A Principled Bayesian Framework for Training Binary and Spiking Neural Networks
James A. Walker, Moein Khajehnejad, Adeel Razi
TL;DR
This work tackles the difficulty of training binary and spiking neural networks with non-differentiable activations by introducing a principled Bayesian framework that uses IW-ST(p) estimators to unify straight-through and continuous-relaxation approaches. Through variational inference and local reparameterisation, the authors instantiate Spiking Bayesian Neural Networks (SBNNs) that incorporate noise and KL regularisation, enabling end-to-end training without normalisation layers or hand-tuned surrogates. They also develop the Analytical Gumbel–Rao (AGR) estimator and a broader IW-ST(p) family to balance bias and variance in deep networks. Empirically, the method achieves state-of-the-art or competitive results on CIFAR-10, DVS Gesture, and SHD, highlighting the practical value of principled Bayesian noise for discrete and temporal neural models.
Abstract
We propose a Bayesian framework for training binary and spiking neural networks that achieves state-of-the-art performance without normalisation layers.
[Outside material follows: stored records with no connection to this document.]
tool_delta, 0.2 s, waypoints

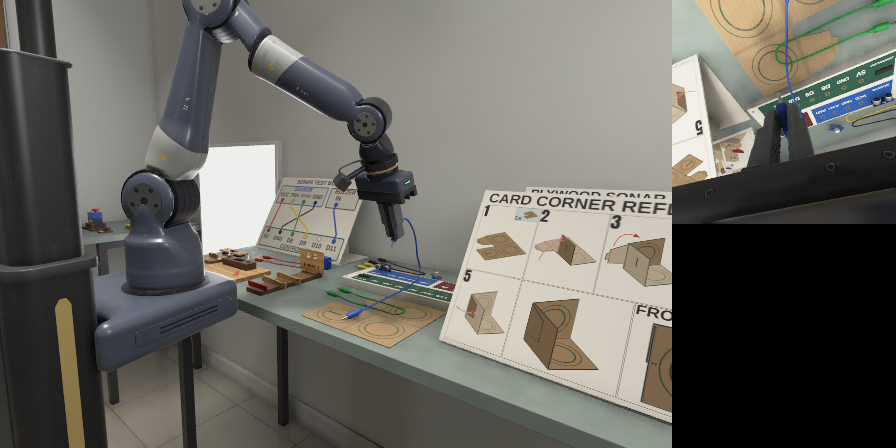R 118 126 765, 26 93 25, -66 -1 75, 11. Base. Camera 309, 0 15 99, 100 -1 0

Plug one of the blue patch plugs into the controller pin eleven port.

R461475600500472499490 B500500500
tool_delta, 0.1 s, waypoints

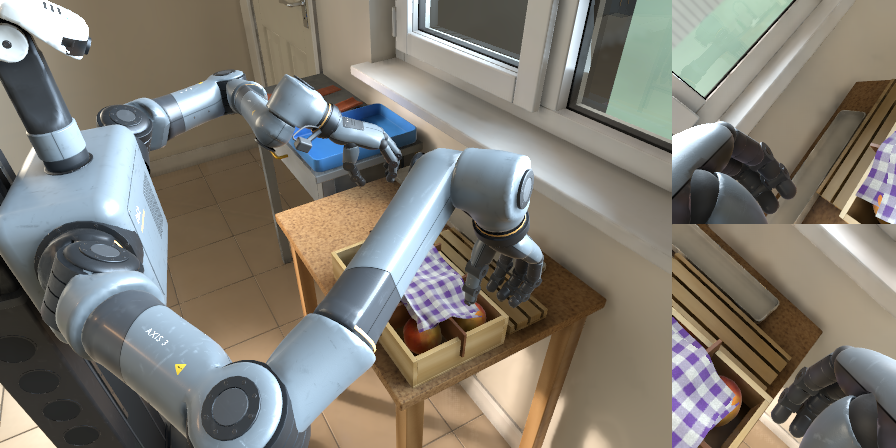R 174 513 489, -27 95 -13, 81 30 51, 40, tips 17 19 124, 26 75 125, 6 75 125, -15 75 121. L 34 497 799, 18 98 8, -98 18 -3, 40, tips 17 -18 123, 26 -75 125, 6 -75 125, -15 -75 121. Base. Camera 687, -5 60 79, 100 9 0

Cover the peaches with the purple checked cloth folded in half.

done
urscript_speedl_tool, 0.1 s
Unlike commonly used surrogate gradient methods -- often heuristic and sensitive to hyperparameter choices -- our approach is grounded in a probabilistic model of noisy binary networks, enabling fully end-to-end gradient-based optimisation. We introduce importance-weighted straight-through (IW-ST) estimators, a unified class generalising straight-through and relaxation-based estimators. We characterise the bias-variance trade-off in this family and derive a bias-minimising objective implemented via an auxiliary loss. Building on this, we introduce Spiking Bayesian Neural Networks (SBNNs), a variational inference framework that uses posterior noise to train Binary and Spiking Neural Networks with IW-ST. This Bayesian approach minimises gradient bias, regularises parameters, and introduces dropout-like noise. By linking low-bias conditions, vanishing gradients, and the KL term, we enable training of deep residual networks without normalisation. Experiments on CIFAR-10, DVS Gesture, and SHD show our method matches or exceeds existing approaches without normalisation or hand-tuned gradients.